# Program to find number of operations needed to decrease n to 0 in C++

C++Server Side ProgrammingProgramming

Suppose we have a number n. Now consider an operation where we can either 1. Decrement n by one 2. If n is even number, then decrement it by n / 2 3. If n is divisible by 3, then decrement by 2 * (n / 3) Finally find the minimum number of operations required to decrement n to zero.

So, if the input is like n = 16, then the output will be 5, as n = 16 even then decreases it by n/2 4 times, it will be 1. Then reduce it by 1 to get 0. So total 5 operations.
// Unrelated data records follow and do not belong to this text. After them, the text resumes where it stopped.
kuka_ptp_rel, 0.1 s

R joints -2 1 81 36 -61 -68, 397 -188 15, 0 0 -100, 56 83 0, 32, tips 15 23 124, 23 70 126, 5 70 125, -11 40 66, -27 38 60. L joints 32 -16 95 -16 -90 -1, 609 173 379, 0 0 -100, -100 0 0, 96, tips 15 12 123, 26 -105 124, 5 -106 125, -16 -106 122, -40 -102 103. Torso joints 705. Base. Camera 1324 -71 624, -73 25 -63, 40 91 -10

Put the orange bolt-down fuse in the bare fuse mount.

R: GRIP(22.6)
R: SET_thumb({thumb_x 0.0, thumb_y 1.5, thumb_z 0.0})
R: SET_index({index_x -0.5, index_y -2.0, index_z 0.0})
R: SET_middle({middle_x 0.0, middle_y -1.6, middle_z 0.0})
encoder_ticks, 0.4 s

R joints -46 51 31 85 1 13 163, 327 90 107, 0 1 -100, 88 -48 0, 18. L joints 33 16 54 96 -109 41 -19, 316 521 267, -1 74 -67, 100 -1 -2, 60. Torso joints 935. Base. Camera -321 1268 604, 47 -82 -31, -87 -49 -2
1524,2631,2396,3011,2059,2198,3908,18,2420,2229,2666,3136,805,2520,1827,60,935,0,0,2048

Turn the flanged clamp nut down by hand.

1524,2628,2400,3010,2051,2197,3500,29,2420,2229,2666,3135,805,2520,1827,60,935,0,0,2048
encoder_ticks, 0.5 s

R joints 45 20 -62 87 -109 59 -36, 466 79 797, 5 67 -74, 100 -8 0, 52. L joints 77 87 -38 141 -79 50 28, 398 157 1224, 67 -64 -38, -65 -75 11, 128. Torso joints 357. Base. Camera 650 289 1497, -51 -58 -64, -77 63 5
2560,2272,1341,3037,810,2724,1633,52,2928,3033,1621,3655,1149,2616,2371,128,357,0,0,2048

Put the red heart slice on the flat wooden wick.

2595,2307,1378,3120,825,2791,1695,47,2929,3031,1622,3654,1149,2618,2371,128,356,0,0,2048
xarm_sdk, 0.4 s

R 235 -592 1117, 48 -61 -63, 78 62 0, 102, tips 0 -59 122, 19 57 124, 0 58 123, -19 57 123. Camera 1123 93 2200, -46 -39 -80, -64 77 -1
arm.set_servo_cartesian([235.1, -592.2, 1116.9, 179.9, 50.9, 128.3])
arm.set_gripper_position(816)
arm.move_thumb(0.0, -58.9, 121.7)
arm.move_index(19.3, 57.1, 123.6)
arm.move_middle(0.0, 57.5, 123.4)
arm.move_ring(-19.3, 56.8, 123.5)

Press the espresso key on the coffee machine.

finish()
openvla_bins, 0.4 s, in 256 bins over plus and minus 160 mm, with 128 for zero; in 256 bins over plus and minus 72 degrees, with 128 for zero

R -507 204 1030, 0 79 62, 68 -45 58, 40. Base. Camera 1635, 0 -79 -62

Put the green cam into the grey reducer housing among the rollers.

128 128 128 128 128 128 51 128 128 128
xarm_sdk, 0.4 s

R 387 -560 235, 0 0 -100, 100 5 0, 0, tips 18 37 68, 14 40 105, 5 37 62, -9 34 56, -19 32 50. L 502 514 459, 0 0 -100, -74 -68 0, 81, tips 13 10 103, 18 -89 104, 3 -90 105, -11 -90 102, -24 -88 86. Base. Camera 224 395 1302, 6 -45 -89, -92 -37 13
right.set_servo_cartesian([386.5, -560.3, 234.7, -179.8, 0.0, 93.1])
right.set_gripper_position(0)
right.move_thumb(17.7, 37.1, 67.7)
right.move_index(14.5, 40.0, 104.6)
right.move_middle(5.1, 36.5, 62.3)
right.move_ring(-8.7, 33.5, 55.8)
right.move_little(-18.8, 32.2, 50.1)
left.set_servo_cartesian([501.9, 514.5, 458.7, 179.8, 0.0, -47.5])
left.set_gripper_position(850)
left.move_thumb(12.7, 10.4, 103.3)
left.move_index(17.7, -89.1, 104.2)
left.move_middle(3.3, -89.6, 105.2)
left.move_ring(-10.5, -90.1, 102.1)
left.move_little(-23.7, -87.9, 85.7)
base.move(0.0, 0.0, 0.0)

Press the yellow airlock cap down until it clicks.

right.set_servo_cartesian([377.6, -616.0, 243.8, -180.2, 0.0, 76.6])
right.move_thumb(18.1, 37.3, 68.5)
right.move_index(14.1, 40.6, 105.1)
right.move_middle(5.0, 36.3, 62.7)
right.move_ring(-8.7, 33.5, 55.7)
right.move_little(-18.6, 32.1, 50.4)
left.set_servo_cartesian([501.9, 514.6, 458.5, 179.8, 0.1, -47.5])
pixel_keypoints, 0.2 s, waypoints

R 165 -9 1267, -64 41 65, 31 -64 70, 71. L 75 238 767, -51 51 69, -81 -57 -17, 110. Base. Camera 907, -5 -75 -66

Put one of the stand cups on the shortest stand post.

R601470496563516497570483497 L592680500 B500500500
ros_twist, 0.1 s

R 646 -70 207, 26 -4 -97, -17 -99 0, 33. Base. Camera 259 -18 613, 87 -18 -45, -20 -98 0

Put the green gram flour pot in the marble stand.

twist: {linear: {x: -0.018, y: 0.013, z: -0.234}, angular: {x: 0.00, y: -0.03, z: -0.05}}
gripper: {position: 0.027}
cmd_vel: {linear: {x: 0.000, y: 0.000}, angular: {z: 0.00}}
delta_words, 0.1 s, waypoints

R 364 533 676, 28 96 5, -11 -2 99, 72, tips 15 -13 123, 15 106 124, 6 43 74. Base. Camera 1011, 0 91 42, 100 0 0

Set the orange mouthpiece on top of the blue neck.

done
To solve this, we will follow these steps −

• Define one map dp

• Define a function dfs(), this will take x,

• ret := x

• if x is in dp, then −

• return dp[x]

• if x <= 0, then −

• return x

• if x is same as 1, then −

• return 1

• md2 := x mod 2

• md3 := x mod 3

• ret := minimum of {ret, md2 + 1 + dfs((x - md2) / 2), md3 + 1 + dfs((x - md3) / 3)}

• return dp[x] = ret

• From the main method call and return dfs(n)

## Example

Let us see the following implementation to get better understanding −

Live Demo

#include <bits/stdc++.h>
using namespace std;
unordered_map <int, int> dp;
int dfs(int x){
int ret = x;
if(dp.count(x))
return dp[x];
if(x <= 0)
return x;
if(x == 1)
return 1;
int md2 = x % 2;
int md3 = x % 3;
ret = min({ret, md2 + 1 + dfs((x - md2) / 2), md3 + 1 + dfs((x - md3) / 3)});
return dp[x] = ret;
}
int solve(int n) {
return dfs(n);
}
int main(){
int n = 16;
cout << solve(n);
}

## Input

16

## Output

5